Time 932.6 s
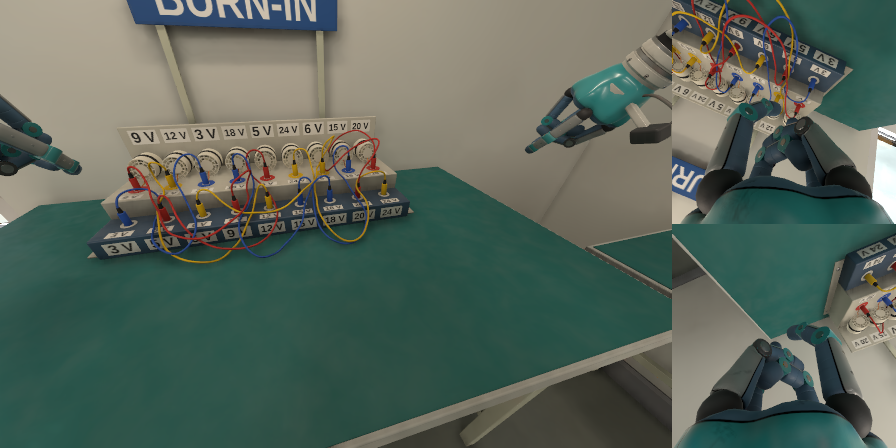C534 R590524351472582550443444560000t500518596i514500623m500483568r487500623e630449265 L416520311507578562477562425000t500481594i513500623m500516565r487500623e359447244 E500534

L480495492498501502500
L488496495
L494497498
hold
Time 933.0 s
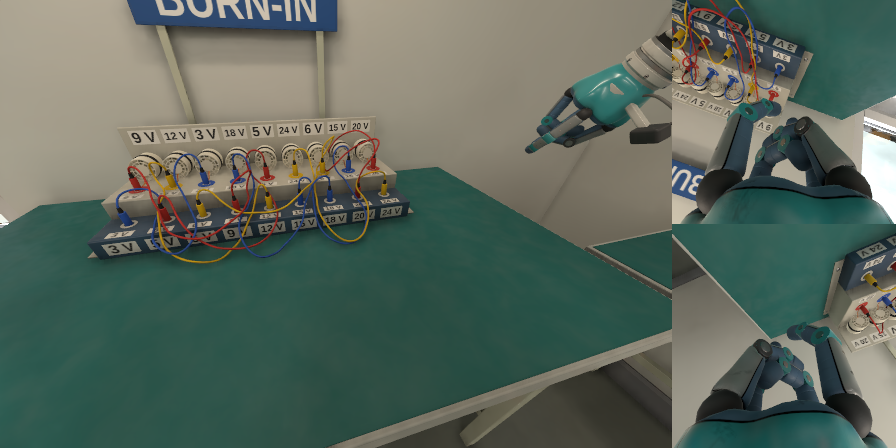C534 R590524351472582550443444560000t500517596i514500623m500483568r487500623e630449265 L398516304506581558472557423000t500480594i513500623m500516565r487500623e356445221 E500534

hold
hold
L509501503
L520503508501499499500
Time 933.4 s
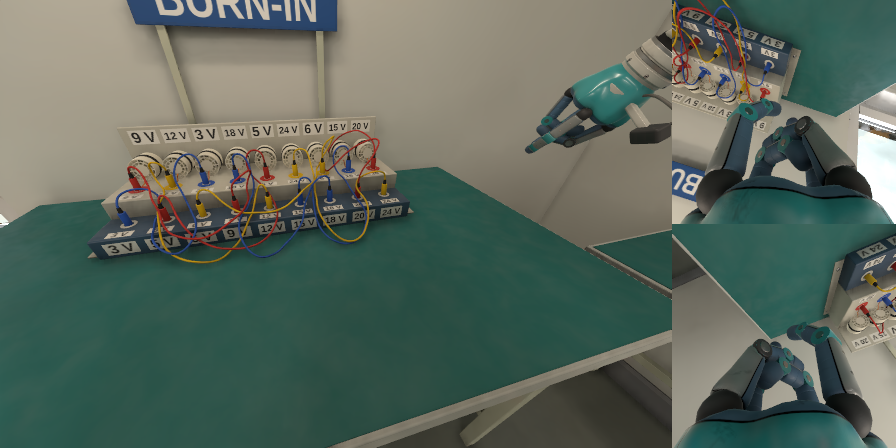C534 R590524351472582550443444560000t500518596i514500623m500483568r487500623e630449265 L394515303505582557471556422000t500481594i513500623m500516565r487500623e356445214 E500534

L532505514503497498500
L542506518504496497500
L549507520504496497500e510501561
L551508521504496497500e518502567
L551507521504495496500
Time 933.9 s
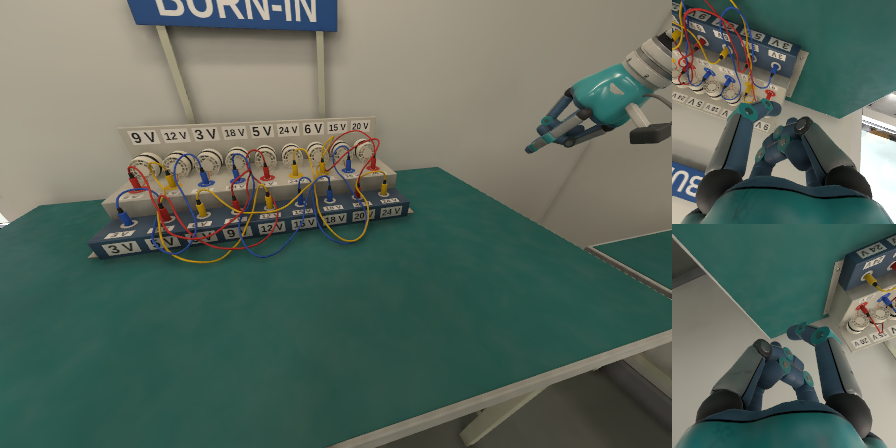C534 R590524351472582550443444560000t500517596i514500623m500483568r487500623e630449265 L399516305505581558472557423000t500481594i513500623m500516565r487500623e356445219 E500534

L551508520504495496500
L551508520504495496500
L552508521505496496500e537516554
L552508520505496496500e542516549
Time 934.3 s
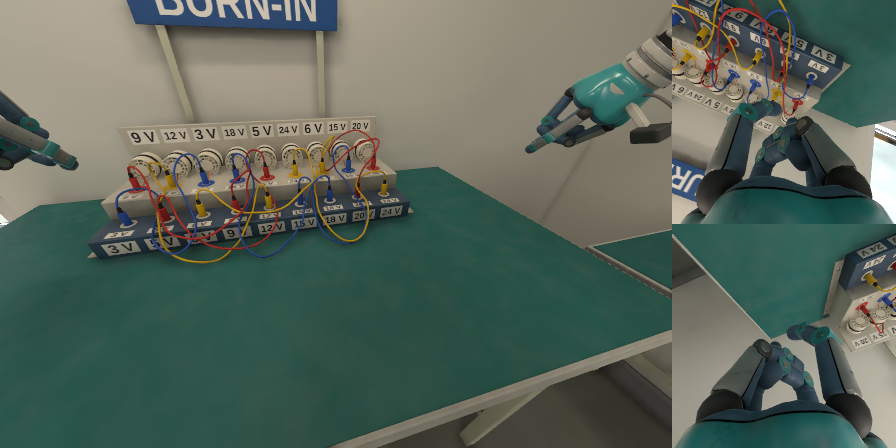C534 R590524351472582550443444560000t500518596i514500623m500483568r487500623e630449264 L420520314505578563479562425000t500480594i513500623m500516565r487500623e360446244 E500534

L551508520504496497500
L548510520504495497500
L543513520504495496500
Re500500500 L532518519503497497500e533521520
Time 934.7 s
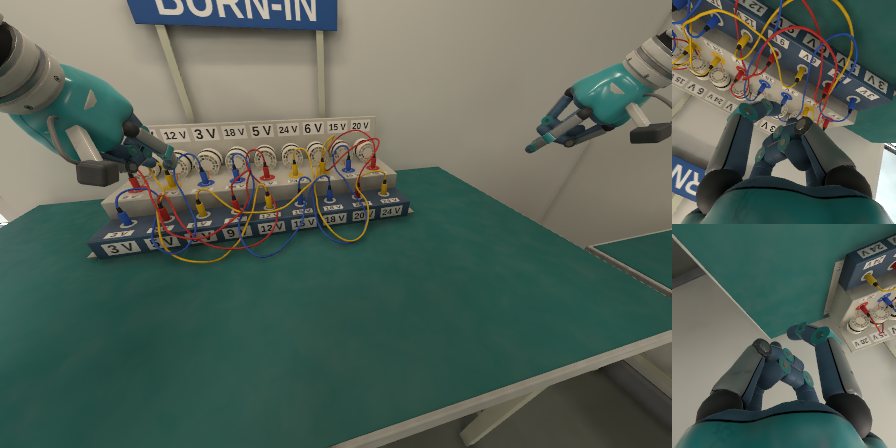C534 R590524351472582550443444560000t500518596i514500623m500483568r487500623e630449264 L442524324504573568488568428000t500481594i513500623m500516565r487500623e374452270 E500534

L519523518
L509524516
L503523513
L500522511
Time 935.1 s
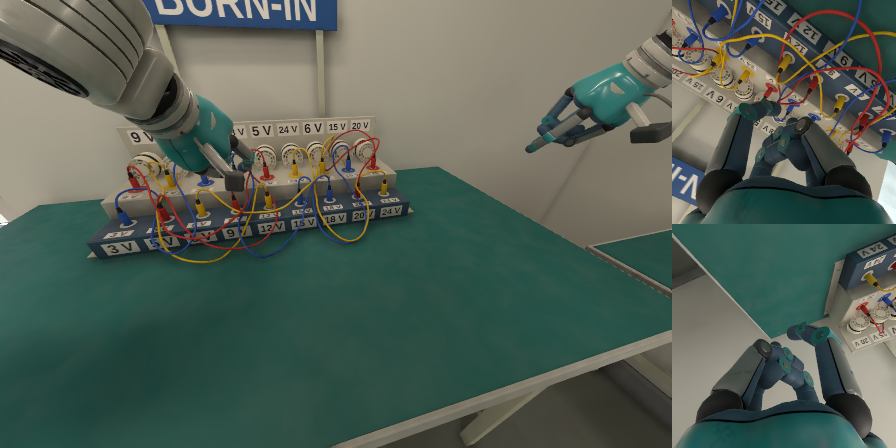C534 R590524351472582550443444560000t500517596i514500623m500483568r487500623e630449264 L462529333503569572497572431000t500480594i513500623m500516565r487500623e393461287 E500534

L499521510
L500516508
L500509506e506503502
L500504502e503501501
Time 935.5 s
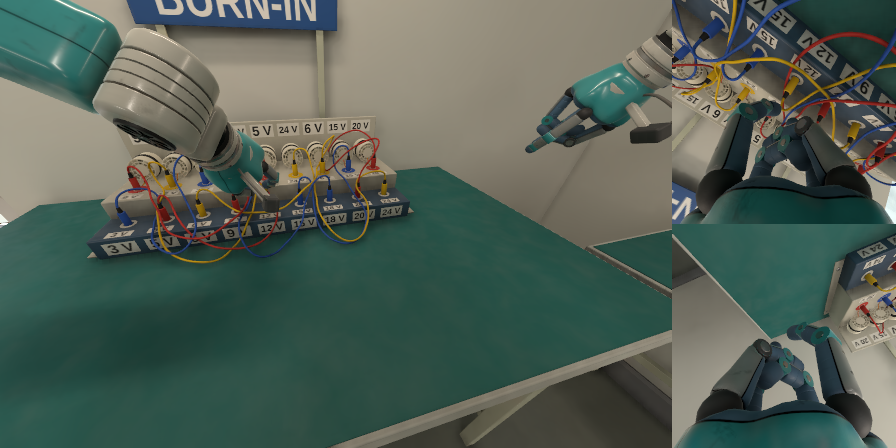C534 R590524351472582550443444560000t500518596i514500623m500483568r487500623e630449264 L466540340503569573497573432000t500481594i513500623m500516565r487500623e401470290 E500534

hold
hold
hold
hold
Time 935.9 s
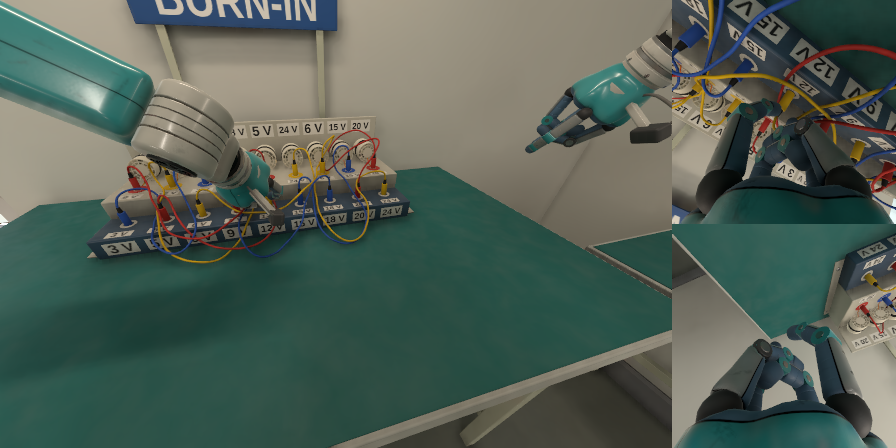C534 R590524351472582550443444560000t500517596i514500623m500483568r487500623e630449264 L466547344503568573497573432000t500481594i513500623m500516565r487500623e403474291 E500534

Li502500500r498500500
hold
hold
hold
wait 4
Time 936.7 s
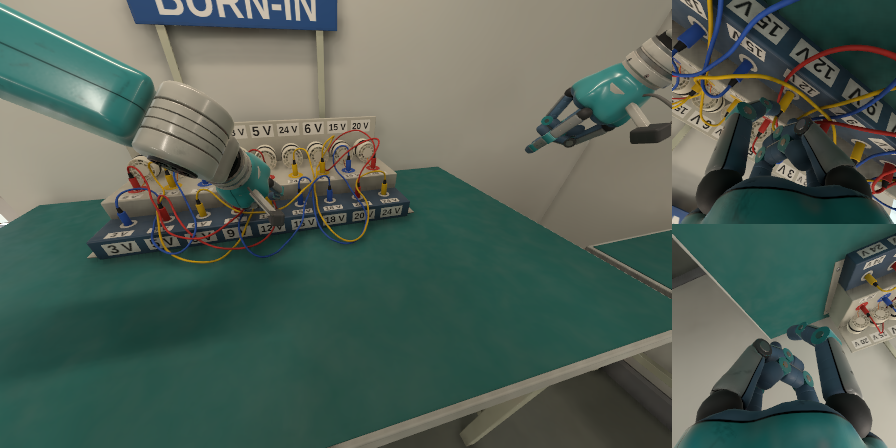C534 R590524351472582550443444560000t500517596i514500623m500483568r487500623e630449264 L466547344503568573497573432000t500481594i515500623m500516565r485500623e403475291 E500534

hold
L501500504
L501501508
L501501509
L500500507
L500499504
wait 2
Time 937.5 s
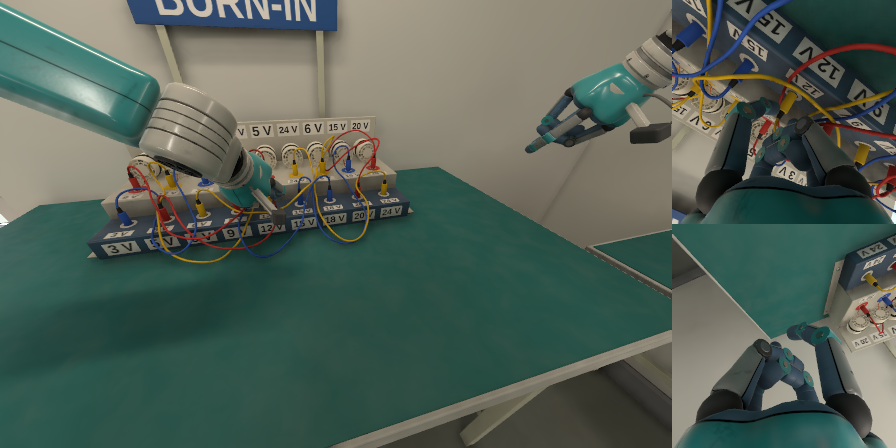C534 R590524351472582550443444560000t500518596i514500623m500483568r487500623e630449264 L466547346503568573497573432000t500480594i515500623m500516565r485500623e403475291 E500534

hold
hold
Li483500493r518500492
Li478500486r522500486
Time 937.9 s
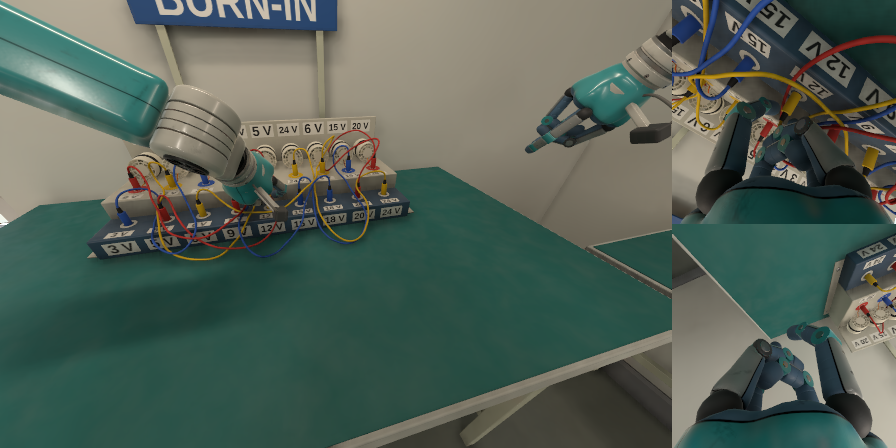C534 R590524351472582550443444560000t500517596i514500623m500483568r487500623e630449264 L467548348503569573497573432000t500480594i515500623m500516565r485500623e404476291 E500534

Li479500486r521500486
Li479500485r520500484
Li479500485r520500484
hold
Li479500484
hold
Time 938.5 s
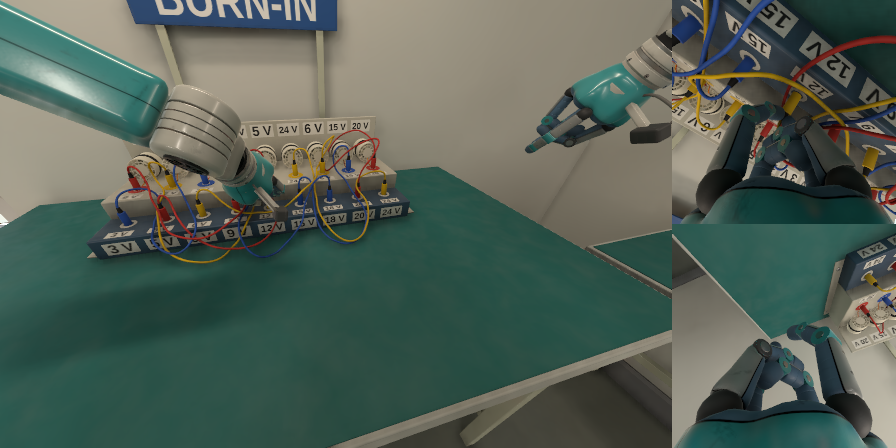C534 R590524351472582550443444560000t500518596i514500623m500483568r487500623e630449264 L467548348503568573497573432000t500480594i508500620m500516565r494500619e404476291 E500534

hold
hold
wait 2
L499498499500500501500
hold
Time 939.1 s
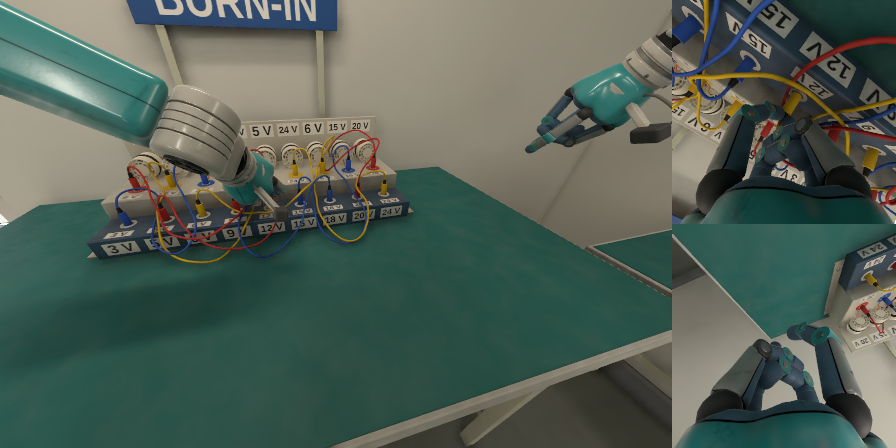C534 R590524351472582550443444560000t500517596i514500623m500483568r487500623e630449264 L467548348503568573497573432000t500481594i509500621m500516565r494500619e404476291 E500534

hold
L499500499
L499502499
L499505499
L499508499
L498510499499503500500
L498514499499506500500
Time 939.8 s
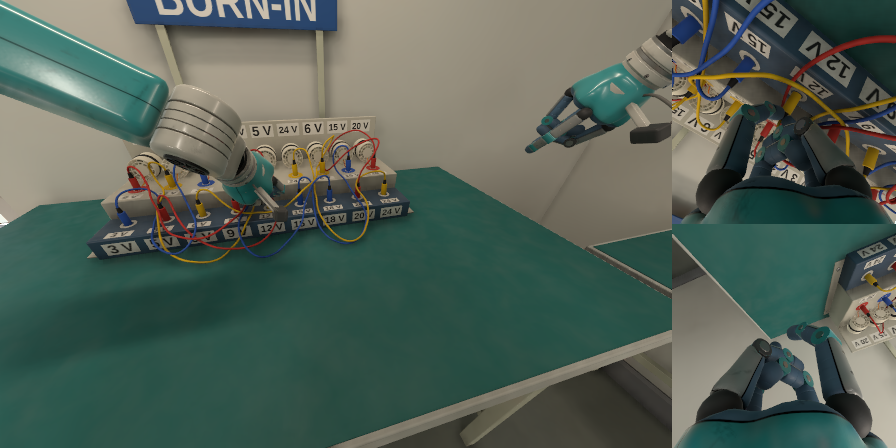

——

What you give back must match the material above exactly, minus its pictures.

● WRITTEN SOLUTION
Time 932.6 s
C534 R590524351472582550443444560000t500518596i514500623m500483568r487500623e630449265 L416520311507578562477562425000t500481594i513500623m500516565r487500623e359447244 E500534

L480495492498501502500
L488496495
L494497498
hold
Time 933.0 s
C534 R590524351472582550443444560000t500517596i514500623m500483568r487500623e630449265 L398516304506581558472557423000t500480594i513500623m500516565r487500623e356445221 E500534

hold
hold
L509501503
L520503508501499499500
Time 933.4 s
C534 R590524351472582550443444560000t500518596i514500623m500483568r487500623e630449265 L394515303505582557471556422000t500481594i513500623m500516565r487500623e356445214 E500534

L532505514503497498500
L542506518504496497500
L549507520504496497500e510501561
L551508521504496497500e518502567
L551507521504495496500
Time 933.9 s
C534 R590524351472582550443444560000t500517596i514500623m500483568r487500623e630449265 L399516305505581558472557423000t500481594i513500623m500516565r487500623e356445219 E500534

L551508520504495496500
L551508520504495496500
L552508521505496496500e537516554
L552508520505496496500e542516549
Time 934.3 s
C534 R590524351472582550443444560000t500518596i514500623m500483568r487500623e630449264 L420520314505578563479562425000t500480594i513500623m500516565r487500623e360446244 E500534

L551508520504496497500
L548510520504495497500
L543513520504495496500
Re500500500 L532518519503497497500e533521520
Time 934.7 s
C534 R590524351472582550443444560000t500518596i514500623m500483568r487500623e630449264 L442524324504573568488568428000t500481594i513500623m500516565r487500623e374452270 E500534

L519523518
L509524516
L503523513
L500522511
Time 935.1 s
C534 R590524351472582550443444560000t500517596i514500623m500483568r487500623e630449264 L462529333503569572497572431000t500480594i513500623m500516565r487500623e393461287 E500534

L499521510
L500516508
L500509506e506503502
L500504502e503501501
Time 935.5 s
C534 R590524351472582550443444560000t500518596i514500623m500483568r487500623e630449264 L466540340503569573497573432000t500481594i513500623m500516565r487500623e401470290 E500534

hold
hold
hold
hold
Time 935.9 s
C534 R590524351472582550443444560000t500517596i514500623m500483568r487500623e630449264 L466547344503568573497573432000t500481594i513500623m500516565r487500623e403474291 E500534

Li502500500r498500500
hold
hold
hold
wait 4
Time 936.7 s
C534 R590524351472582550443444560000t500517596i514500623m500483568r487500623e630449264 L466547344503568573497573432000t500481594i515500623m500516565r485500623e403475291 E500534

hold
L501500504
L501501508
L501501509
L500500507
L500499504
wait 2
Time 937.5 s
C534 R590524351472582550443444560000t500518596i514500623m500483568r487500623e630449264 L466547346503568573497573432000t500480594i515500623m500516565r485500623e403475291 E500534

hold
hold
Li483500493r518500492
Li478500486r522500486
Time 937.9 s
C534 R590524351472582550443444560000t500517596i514500623m500483568r487500623e630449264 L467548348503569573497573432000t500480594i515500623m500516565r485500623e404476291 E500534

Li479500486r521500486
Li479500485r520500484
Li479500485r520500484
hold
Li479500484
hold
Time 938.5 s
C534 R590524351472582550443444560000t500518596i514500623m500483568r487500623e630449264 L467548348503568573497573432000t500480594i508500620m500516565r494500619e404476291 E500534

hold
hold
wait 2
L499498499500500501500
hold
Time 939.1 s
C534 R590524351472582550443444560000t500517596i514500623m500483568r487500623e630449264 L467548348503568573497573432000t500481594i509500621m500516565r494500619e404476291 E500534

hold
L499500499
L499502499
L499505499
L499508499
L498510499499503500500
L498514499499506500500
Time 939.8 s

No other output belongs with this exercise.